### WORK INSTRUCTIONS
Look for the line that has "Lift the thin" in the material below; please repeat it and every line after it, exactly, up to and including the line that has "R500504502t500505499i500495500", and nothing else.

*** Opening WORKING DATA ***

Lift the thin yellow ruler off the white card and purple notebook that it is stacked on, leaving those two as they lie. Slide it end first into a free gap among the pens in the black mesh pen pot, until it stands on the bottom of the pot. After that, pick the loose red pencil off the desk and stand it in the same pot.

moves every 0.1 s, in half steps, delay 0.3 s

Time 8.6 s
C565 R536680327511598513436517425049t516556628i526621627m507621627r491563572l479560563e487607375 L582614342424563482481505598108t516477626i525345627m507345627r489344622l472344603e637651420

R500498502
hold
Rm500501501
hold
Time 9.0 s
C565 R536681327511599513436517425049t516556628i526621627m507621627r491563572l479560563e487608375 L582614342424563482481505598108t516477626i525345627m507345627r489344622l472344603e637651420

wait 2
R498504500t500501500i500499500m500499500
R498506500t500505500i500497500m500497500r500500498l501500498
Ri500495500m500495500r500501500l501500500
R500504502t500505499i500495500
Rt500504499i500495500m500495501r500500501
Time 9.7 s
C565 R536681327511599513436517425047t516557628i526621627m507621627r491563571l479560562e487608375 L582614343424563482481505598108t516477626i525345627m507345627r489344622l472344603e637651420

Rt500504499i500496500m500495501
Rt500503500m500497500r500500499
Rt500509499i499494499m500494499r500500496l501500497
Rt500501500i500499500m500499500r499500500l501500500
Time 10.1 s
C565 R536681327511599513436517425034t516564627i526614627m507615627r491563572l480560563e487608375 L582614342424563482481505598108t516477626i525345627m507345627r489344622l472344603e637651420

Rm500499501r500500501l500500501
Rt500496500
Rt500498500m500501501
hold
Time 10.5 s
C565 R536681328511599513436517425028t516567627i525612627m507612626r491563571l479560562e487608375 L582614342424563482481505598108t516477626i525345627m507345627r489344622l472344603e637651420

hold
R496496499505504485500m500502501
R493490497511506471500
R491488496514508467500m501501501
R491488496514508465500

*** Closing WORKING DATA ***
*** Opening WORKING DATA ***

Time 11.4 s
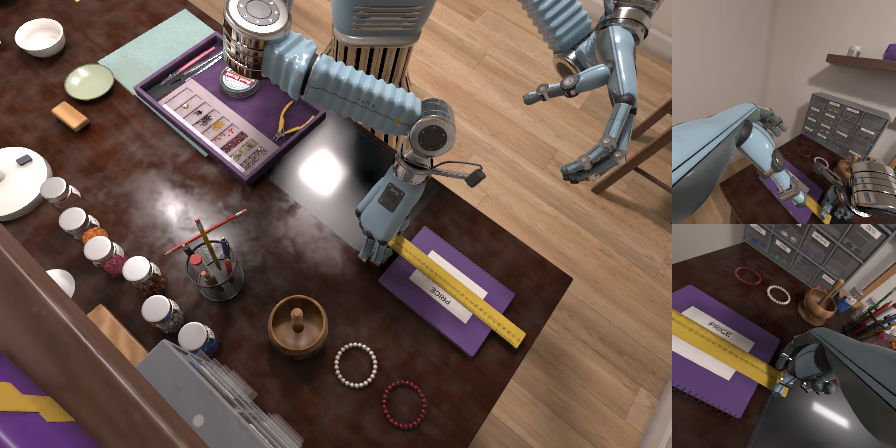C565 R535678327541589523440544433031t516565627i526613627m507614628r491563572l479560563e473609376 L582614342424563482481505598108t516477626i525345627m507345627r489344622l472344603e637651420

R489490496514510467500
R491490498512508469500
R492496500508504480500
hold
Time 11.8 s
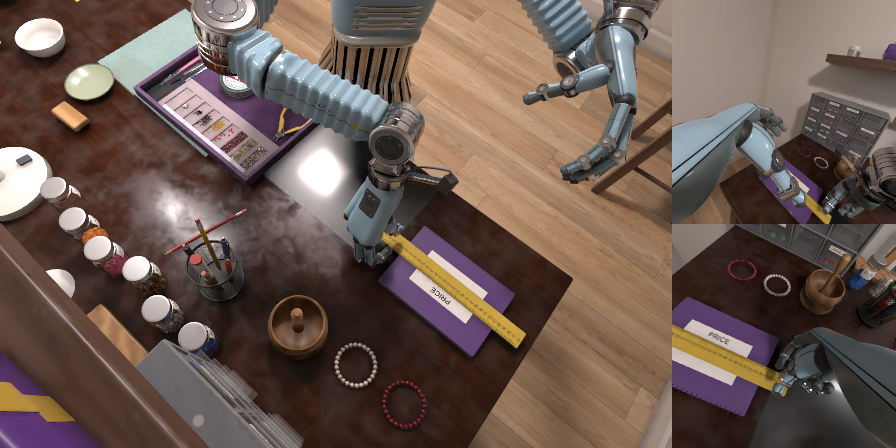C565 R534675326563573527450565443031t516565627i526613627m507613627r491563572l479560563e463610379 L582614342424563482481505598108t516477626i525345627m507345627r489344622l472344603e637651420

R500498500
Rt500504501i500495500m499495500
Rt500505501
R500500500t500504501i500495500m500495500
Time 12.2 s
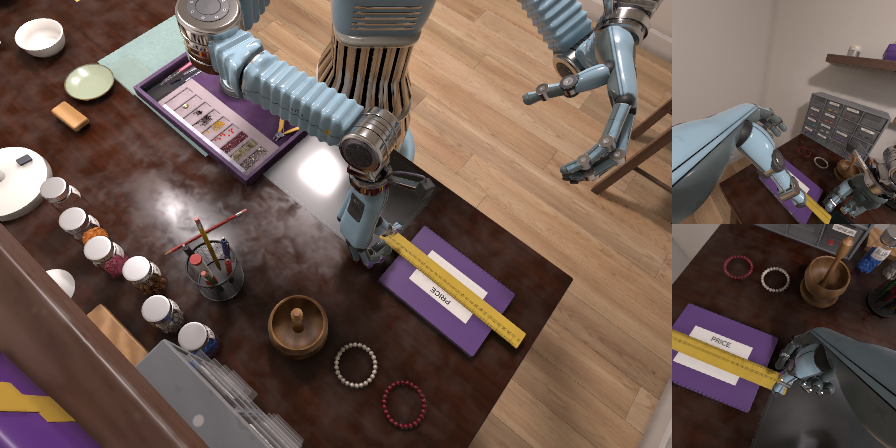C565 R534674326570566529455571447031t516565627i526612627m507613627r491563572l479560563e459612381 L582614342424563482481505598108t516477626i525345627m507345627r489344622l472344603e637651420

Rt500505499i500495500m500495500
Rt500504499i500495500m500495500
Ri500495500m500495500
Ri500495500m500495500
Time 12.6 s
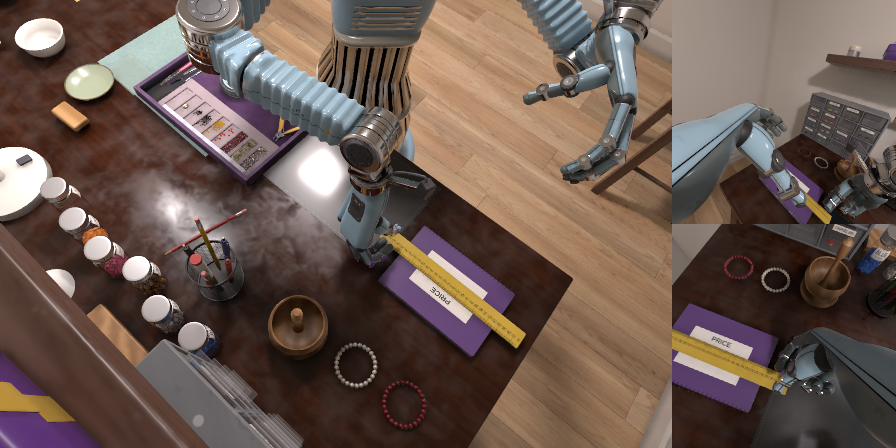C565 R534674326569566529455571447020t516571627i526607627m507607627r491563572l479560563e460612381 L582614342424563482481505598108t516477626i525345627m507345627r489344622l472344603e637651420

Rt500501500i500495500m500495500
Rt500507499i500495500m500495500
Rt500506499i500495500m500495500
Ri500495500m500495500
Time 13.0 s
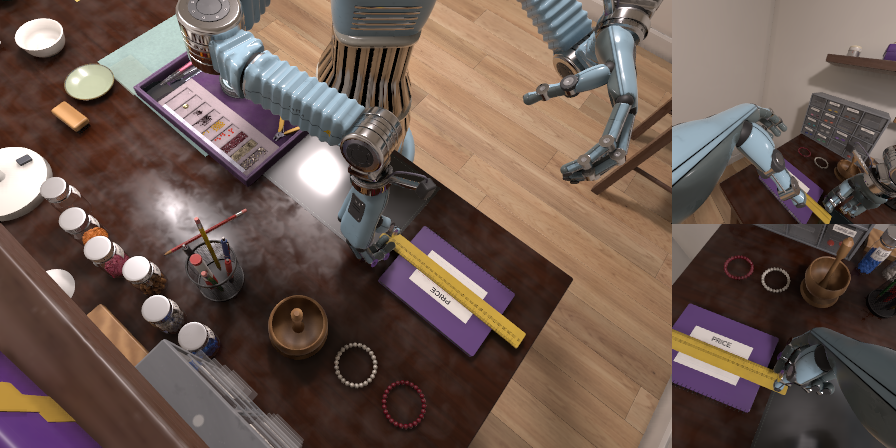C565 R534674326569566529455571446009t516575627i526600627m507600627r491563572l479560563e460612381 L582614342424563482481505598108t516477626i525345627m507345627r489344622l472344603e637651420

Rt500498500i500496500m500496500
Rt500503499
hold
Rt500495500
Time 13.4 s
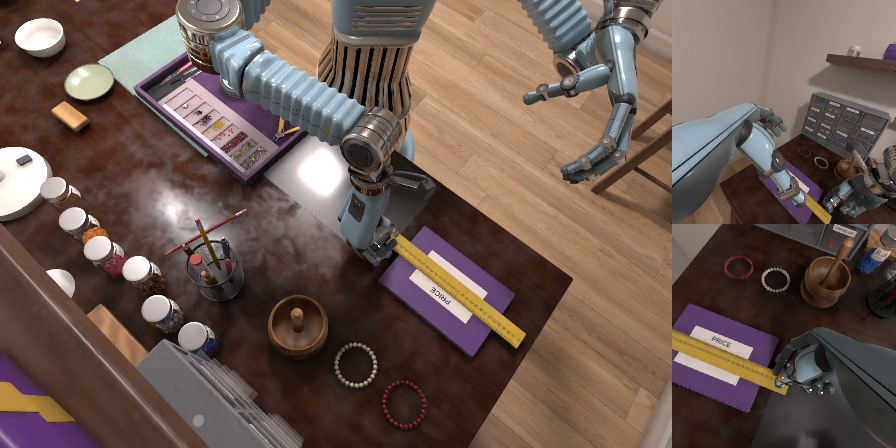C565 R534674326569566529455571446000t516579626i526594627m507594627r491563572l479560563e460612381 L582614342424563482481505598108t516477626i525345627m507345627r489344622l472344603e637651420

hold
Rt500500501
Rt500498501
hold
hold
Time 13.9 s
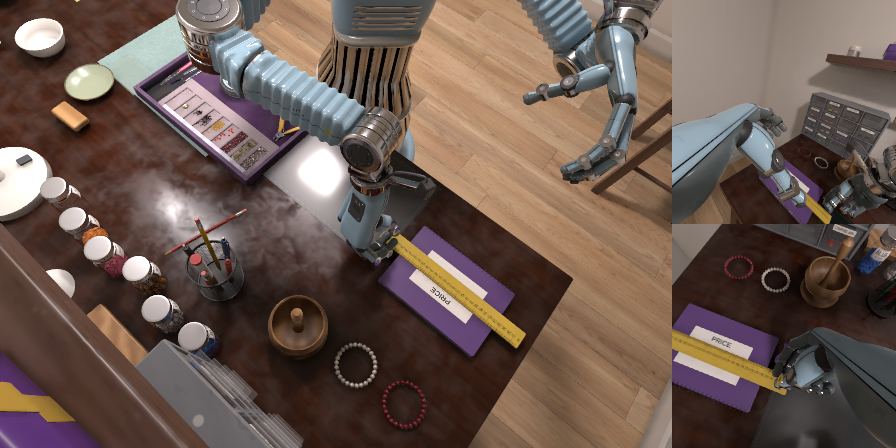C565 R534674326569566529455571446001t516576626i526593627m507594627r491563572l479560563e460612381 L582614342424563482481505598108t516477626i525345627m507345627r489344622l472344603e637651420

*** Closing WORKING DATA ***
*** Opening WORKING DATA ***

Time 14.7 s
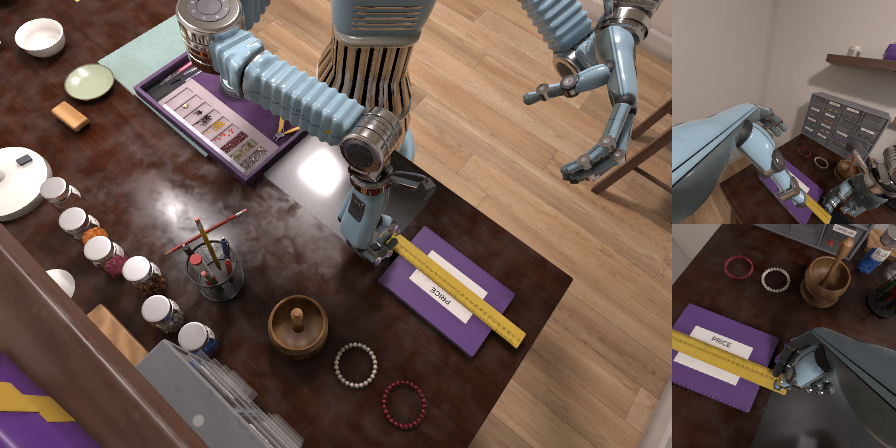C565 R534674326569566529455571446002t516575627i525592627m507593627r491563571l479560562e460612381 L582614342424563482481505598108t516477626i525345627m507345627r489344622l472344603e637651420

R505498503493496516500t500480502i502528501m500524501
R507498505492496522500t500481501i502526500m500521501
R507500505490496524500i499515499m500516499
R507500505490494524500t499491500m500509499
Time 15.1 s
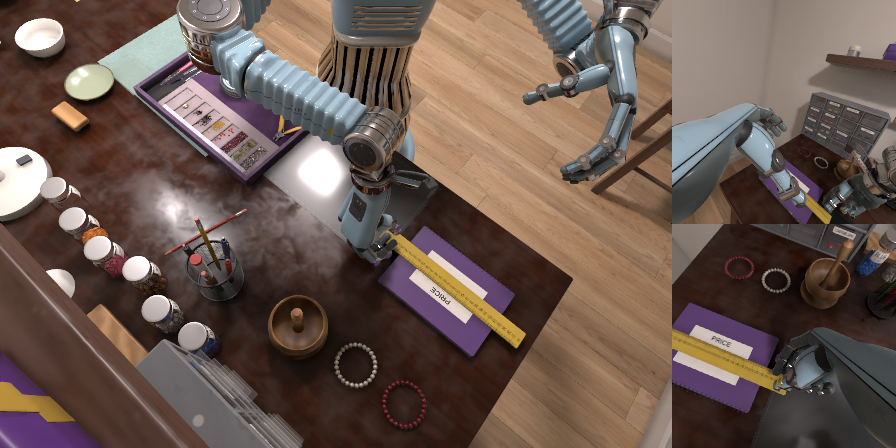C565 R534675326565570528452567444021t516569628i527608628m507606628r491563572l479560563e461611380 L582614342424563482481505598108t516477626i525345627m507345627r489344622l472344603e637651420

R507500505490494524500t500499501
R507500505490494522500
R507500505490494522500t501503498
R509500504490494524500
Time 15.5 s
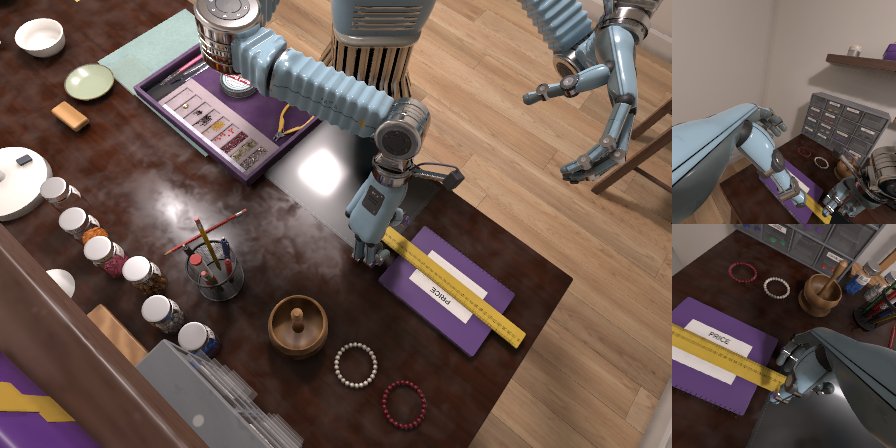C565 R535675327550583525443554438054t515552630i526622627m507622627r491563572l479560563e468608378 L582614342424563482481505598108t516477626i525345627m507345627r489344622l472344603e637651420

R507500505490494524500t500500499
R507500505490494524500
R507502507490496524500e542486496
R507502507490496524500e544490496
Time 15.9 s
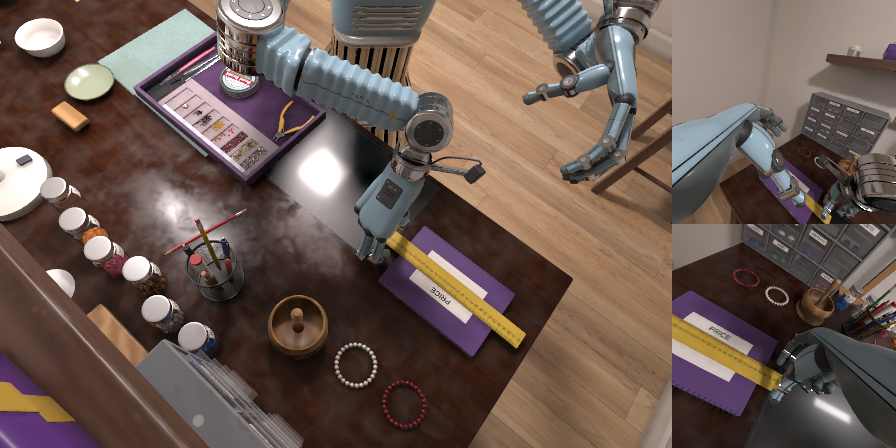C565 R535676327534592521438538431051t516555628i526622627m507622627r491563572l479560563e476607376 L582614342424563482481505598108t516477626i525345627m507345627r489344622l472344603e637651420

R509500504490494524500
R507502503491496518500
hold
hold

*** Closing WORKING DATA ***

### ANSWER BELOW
Lift the thin yellow ruler off the white card and purple notebook that it is stacked on, leaving those two as they lie. Slide it end first into a free gap among the pens in the black mesh pen pot, until it stands on the bottom of the pot. After that, pick the loose red pencil off the desk and stand it in the same pot.

moves every 0.1 s, in half steps, delay 0.3 s

Time 8.6 s
C565 R536680327511598513436517425049t516556628i526621627m507621627r491563572l479560563e487607375 L582614342424563482481505598108t516477626i525345627m507345627r489344622l472344603e637651420

R500498502
hold
Rm500501501
hold
Time 9.0 s
C565 R536681327511599513436517425049t516556628i526621627m507621627r491563572l479560563e487608375 L582614342424563482481505598108t516477626i525345627m507345627r489344622l472344603e637651420

wait 2
R498504500t500501500i500499500m500499500
R498506500t500505500i500497500m500497500r500500498l501500498
Ri500495500m500495500r500501500l501500500
R500504502t500505499i500495500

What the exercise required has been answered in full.